3 Nisan 2008 Perşembe

Eğitim fakültesinde öğretim üyesi başına 152 öğrenci düşebiliyor. Talim Terbiye'nin eski başkanı Prof. Karagözoğlu çarpıcı bilgiler ortaya koydu.

Eski Talim Terbiye Kurulu Başkanı Prof. Dr. Galip Karagözoğlu, Türkiye'deki öğretmen yetiştirme politikasının çıkmaza girdiğini belirterek, "Bir tek profesörün ve doçentin bile görev yapmadığı eğitim fakülteleri var" dedi.
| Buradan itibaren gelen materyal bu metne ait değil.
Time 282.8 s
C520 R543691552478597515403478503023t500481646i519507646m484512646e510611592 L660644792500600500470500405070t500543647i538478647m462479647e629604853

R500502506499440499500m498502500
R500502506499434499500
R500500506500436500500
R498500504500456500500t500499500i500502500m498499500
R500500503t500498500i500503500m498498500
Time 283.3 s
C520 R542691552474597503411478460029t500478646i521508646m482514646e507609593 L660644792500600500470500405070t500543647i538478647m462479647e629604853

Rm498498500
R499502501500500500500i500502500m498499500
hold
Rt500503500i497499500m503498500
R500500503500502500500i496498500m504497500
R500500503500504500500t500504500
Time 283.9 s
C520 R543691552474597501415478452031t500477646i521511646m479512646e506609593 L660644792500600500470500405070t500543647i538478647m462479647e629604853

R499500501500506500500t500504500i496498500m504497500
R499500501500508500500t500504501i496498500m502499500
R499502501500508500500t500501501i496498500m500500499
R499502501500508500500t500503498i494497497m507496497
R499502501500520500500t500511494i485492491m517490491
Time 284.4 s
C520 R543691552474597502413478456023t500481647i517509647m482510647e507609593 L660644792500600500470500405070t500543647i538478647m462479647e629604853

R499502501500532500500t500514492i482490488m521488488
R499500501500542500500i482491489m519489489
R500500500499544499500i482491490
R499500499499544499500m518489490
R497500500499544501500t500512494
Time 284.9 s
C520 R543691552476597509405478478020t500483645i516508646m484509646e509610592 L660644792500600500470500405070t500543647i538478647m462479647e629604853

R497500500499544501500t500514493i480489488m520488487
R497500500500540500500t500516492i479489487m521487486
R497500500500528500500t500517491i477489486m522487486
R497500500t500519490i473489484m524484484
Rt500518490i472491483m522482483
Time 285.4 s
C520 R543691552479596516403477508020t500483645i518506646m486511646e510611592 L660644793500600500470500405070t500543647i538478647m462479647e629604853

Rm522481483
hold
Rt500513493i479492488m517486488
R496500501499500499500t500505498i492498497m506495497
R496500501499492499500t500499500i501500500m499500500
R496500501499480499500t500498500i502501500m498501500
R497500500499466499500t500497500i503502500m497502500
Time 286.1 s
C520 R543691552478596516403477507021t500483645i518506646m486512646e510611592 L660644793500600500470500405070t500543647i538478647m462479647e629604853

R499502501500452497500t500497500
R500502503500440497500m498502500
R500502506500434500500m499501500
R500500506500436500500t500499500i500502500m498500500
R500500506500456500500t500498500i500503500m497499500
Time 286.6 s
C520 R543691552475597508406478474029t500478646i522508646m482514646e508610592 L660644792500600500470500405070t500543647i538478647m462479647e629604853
Bazı eğitim fakültelerinde öğretim üyesi başına 152 öğrenci düştüğünü dile getiren Karagözoğlu, eğitimin dinci muhafazakâr akımın etkisine girdiğini de savundu: "Eğitim fakültelerindeki öğrencilerin yüzde 20'si karma eğitime karşı."
Prof. Dr. Galip Karagözoğlu, Çağdaş Eğitim Dergisi 2008 sayısı için yazdığı makalede eğitim fakültelerinin girdiği 'çıkmaz'ı ve nedenlerini şöyle özetledi:
Öğretim üyesi yetersiz: 2005- 2006 öğretim yılında 64 devlet, beş vakıf olmak üzere 64 eğitim fakültemizde 174 bin 895 öğrenciye karşılık 4 bin 612 öğretim elemanı bulunmakta. Sinop Eğitim Fakültesi'nde 419 öğrenciye sadece üç öğretim üyesi düşerken, Mersin Eğitim Fakültesi'nde 1522 öğrenciye karşılık 10, Kafkas Eğitim Fakültesi'nde ise 1337 öğrenciye karşılık 11 öğretim üyesi bulunuyor.
Türkiye'de normalde üniversitelerde öğretim üyesi başına düşen öğrenci sayısı, ortalama 25.
Trakya Eğitim Fakültesi'nde 2 bin 57 öğrenciye karşılık profesör yok, bir doçent var. Erzincan Eğitim Fakültesi'nde 2 bin 414 öğrenciye karşılık bir profesör bile yokken, doçent sayısı birle sınırlı. 1160 öğrencili Zonguldak Ereğli Eğitim Fakültesi'nde ve 2 bin 319 öğrencili Ağrı Eğitim Fakültesi'nde bir tek profesör ve doçent yok.
Ders yükleri ağır: Eğitim fakültelerinde öğretim elemanlarının haftalık ders yükleri inanılmayacak kadar yüksek. Ereğli Eğitim Fakültesi'nde bir öğretim elemanına haftada 55 saat, Çukurova Eğitim Fakültesi'nde 50 saat ders yükü düşüyor. Bu kadar ağır ders yükü olan bir öğretim elemanının araştırmaya, ders hazırlığına ve öğrencileriyle bire bir görüşmeye zaman ayırması mümkün değil.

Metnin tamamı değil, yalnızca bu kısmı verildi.